繁杂庞大的信息流犹如海啸般涌入他识海之中。
叶轩的大脑犹如一台精密到极致的太古推演罗盘。
在短暂的几个呼吸间。
便将这些杂乱情报进行完美分类剥离。
当他读取到最核心的几份绝密卷宗时。
他那双暗金色眼眸中闪过一抹危险的嗜血锋芒。
这些带发霉气味的卷宗。
清晰向他揭示了一个违背常理的势力崛起轨迹。
四海商会在一年之前。
还仅仅只是一个在各大隐世宗门夹缝中艰难求存的普通商业同盟。
他们虽然凭借垄断丹药生意积累了雄厚财力。
但整个商会内部连一个像样的紫府后期巅峰高手都找不出来。
平日里只能向碧涛宗缴纳高昂岁贡来换取屈辱庇护。
然而就在半年之前的某个时间节点。
四海商会的综合实力却犹如吃了大补药一般。
迎来毫无征兆的爆发式增长。
情报卷宗上有着详细记录。
商会几名常年深居简出的核心实权长老。
开始反常地频繁出入归墟海深处的几大著名死亡禁区。
那些禁区常年被毒雾占据。
寻常修士哪怕靠近边缘都会落得尸骨无存下场。
但那几名长老不仅没有在险地中陨落。
反而每一次都能满载而归。
他们带回大量在市面上根本有价无市的高阶血道修炼资源。
这其中就包括万年血菩提、幽冥血玉等罕见邪修至宝。
伴随禁忌资源的涌入。
四海商会在海心城内的行事作风变得暴戾。
那些敢于在生意上与他们竞争的商行掌柜。
以及暗中调查他们底细的正道修士。
接连遭遇诡异的暗杀。
这些惨案总是在某个没有月亮的深夜里悄无声息发生。
卷宗的最后几页。
详尽描绘了死者被发现时的恐怖死状。
“死者浑身上下的血液被尽数抽干。

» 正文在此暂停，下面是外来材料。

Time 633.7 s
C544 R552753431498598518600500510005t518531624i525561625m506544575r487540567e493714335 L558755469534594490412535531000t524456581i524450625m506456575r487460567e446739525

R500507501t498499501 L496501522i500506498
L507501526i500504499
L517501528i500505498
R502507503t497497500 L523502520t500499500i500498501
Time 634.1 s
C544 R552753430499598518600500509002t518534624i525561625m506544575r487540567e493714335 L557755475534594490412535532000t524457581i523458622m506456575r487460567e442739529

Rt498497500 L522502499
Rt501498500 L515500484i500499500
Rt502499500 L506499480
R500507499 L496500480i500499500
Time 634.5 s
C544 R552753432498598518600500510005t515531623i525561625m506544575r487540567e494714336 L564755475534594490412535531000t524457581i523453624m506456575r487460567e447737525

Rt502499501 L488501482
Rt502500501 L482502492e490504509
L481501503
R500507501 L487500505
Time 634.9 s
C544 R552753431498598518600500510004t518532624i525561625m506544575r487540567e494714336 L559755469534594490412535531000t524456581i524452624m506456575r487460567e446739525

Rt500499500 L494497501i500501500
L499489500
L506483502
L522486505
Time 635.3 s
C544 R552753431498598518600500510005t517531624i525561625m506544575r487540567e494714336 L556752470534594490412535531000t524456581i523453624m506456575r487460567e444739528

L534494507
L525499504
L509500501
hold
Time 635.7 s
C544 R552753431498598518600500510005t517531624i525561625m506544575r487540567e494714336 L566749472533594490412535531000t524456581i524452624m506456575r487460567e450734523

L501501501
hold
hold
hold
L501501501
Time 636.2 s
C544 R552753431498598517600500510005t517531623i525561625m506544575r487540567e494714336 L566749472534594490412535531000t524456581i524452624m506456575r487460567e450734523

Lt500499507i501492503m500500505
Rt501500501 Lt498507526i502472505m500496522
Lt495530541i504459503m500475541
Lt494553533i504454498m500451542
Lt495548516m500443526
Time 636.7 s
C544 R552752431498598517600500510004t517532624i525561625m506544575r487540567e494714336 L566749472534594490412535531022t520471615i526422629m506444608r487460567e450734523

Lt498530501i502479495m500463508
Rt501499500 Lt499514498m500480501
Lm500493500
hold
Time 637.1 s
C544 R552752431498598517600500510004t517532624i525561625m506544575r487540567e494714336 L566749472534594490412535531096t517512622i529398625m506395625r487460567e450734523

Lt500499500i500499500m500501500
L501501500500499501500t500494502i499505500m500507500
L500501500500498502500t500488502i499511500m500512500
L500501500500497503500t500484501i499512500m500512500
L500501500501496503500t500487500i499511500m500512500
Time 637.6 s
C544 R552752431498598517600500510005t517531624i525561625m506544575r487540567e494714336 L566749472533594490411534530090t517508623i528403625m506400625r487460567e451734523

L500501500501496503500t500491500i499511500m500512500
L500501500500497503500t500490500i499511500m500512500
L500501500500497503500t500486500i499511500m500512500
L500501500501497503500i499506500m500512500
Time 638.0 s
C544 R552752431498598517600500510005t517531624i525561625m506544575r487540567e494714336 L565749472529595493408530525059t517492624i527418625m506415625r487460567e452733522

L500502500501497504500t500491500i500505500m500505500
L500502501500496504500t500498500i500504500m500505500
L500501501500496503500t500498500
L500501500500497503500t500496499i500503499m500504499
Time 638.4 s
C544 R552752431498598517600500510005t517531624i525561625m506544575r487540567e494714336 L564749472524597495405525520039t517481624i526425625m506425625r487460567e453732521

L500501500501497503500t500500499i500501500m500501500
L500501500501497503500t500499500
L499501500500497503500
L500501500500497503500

”
“骨骼内部的隐秘骨髓。”
“也被霸道功法吸食一空。”
“尸体表面呈现出灰白之色。”
“犹如被戈壁滩上狂风风化千万年的朽木。”
看着这些用朱砂笔重重标记的触目惊心情报。
叶轩的嘴角勾起一抹森然入骨的冷笑。
这等残忍嗜血的作案手段。
简直就差把血骨老魔四个大字刻在那些干瘪尸体脑门上了。
叶轩在识海中。
精准将这些死状情报。
与白日里在无名暗巷捕捉到的那一缕微弱血骨邪气。
进行互相印证契合。
所有的零散线索在这一刻彻底串联在一起。
形成了一条严密无懈可击的铁证链条。
叶轩现在已经百分之百确定。
四海商会那嚣张跋扈的庞大表象背后。
隐藏的最大靠山。
绝对就是那个一直在暗中穷追不舍的血骨老魔!
这老魔头当初在昆墟界被他用血浮屠重创本源。
境界跌落之后便撕裂虚空逃亡到这偏僻荒凉的归墟海。
如今他躲在海心城幕后。
强行扶持四海商会这个傀儡。
利用商会庞大财力渠道搜刮见不得光的血道资源。
其根本目的毫无疑问只有一个。
为了以最快速度恢复他那跌落的金丹大道境界。
“想要借鸡生蛋恢复修为?”
“你这阴毒老狗倒是打得一手好算盘。”
叶轩在心底发出一声不屑的狂妄嗤笑。
他那深邃的眼眸中。
闪烁着绝世猎手发现猎物致命破绽时的狂热光芒。
既然已经锁定猎物具体位置。
这场猫鼠游戏的主动权。
牢牢握在他这位人皇体手中。
他决定将实力庞大且不知死活的四海商会。
作为拔除血骨老魔在这归墟海势力的第一突破口。
只要将这个世俗根基连根拔起。
那个一直躲在阴暗角落里舔舐伤口的老鼠。
自然就会被硬生生逼出水面。
叶轩的右手搭在寒玉床边缘。
修长指尖有节奏地敲击冰冷玉面。
在死寂的客房内发出一阵犹如倒计时般的清脆哒哒声。